History & Heritage
Attribution: “Burnsall school, North Yorkshire” by Alethe, licensed under CC BY-SA 3.0. Source: Wikimedia Commons – File:Burnsall School.jpg
A Yorkshire Dales Village Steeped in Centuries of Tradition
Burnsall is a village and civil parish in the county of North Yorkshire, England. It is situated on the River Wharfe in Wharfedale, and is in the Yorkshire Dales National Park.
The village is approximately 2 miles (3 km) south-east from Grassington. It has a parish church, a chapel, two hotels with restaurants, a public house, and a primary school.
Burnsall Primary School, a Grade II listed building, is in the original 1602 grammar school building, a legacy of William Craven of nearby Appletreewick.
There is a five-arched bridge over which the Dalesway passes. A path along the river from Burnsall to Hebden, 1 mile (2 km) to the north-west, dates to Viking times.

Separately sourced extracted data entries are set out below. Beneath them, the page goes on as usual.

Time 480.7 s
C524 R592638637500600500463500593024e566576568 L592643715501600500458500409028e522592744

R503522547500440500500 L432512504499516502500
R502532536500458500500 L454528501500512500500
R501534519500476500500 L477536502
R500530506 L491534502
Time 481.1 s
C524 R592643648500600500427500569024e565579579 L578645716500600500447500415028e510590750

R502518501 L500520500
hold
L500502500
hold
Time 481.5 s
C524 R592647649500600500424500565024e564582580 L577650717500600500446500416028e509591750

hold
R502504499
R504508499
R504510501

The historic parish of Burnsall occupied a large part of upper Wharfedale. It included the townships of Appletreewick, Bordley, Conistone with Kilnsey, Cracoe, Hartlington, Hetton, Rylstone and Thorpe, all of which became separate civil parishes in 1866. The parish was in Staincliffe Wapentake and in the West Riding of Yorkshire until 1974, when it was transferred to North Yorkshire. From 1974 to 2023 it was part of the district of Craven, it is now administered by the unitary North Yorkshire Council.

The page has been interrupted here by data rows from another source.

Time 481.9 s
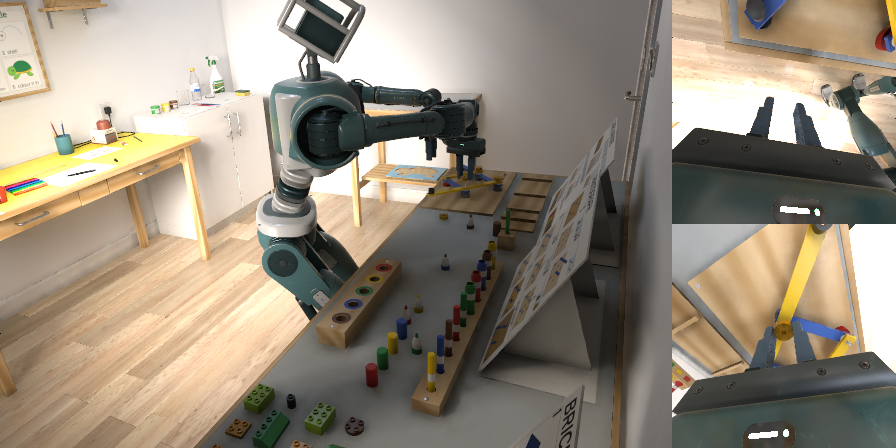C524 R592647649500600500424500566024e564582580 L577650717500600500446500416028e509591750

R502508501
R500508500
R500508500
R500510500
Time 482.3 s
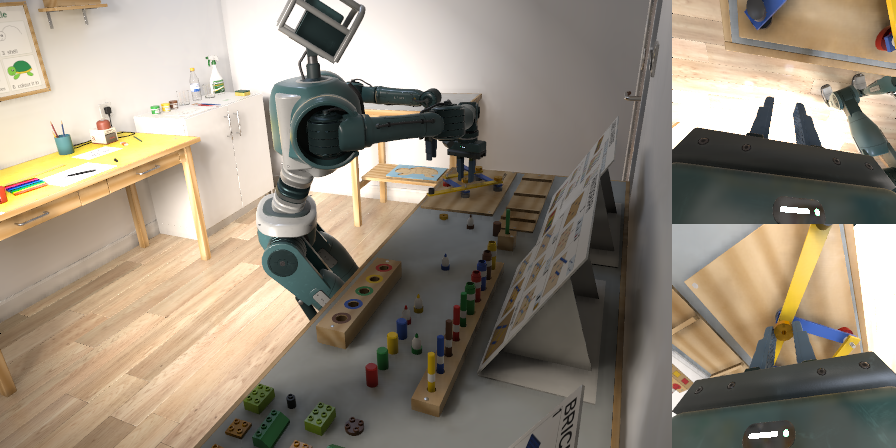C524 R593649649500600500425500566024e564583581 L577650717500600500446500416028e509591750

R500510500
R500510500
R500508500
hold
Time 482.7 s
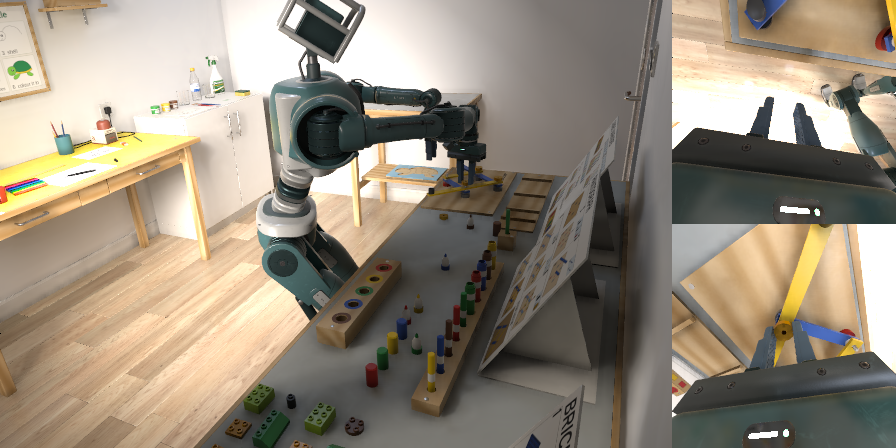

The 2001 Census gave Burnsall parish a population of 112, decreasing to 110 at the 2011 census.
The ecclesiastical parish of Burnsall is in the Diocese of Leeds. St Wilfrid’s Church, Burnsall, a Grade I listed building, is almost entirely Perpendicular. It contains an 11th-century font carved with bird and beasts, twelve Anglo-Saxon sculpture fragments and a 14th-century alabaster panel depicting the Adoration of the Magi. The church-yard is entered from the main road by a lychgate.

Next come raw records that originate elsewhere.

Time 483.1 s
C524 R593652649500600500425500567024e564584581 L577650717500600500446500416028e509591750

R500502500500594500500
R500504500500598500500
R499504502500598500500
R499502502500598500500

Burnsall Methodist chapel is on the main road through the village and was once a thriving place of worship. It replaced an earlier chapel built nearby in 1840. The new chapel was designed by Skipton-based architect James Hartley and opened in 1902. It was built of coursed squared stone from Bingley with Guiseley stone dressings. Maintenance costs and a falling congregation meant that the chapel eventually had to close. It is now the home to thriving Hebden Lodge Nursery.
Burnsall is a centre for walking, trout fishing, picnics, and weddings. An annual feast day games in August includes amateur competitions and fell races. The village cricket pitch is below Burnsall Fell and is half enclosed by the river.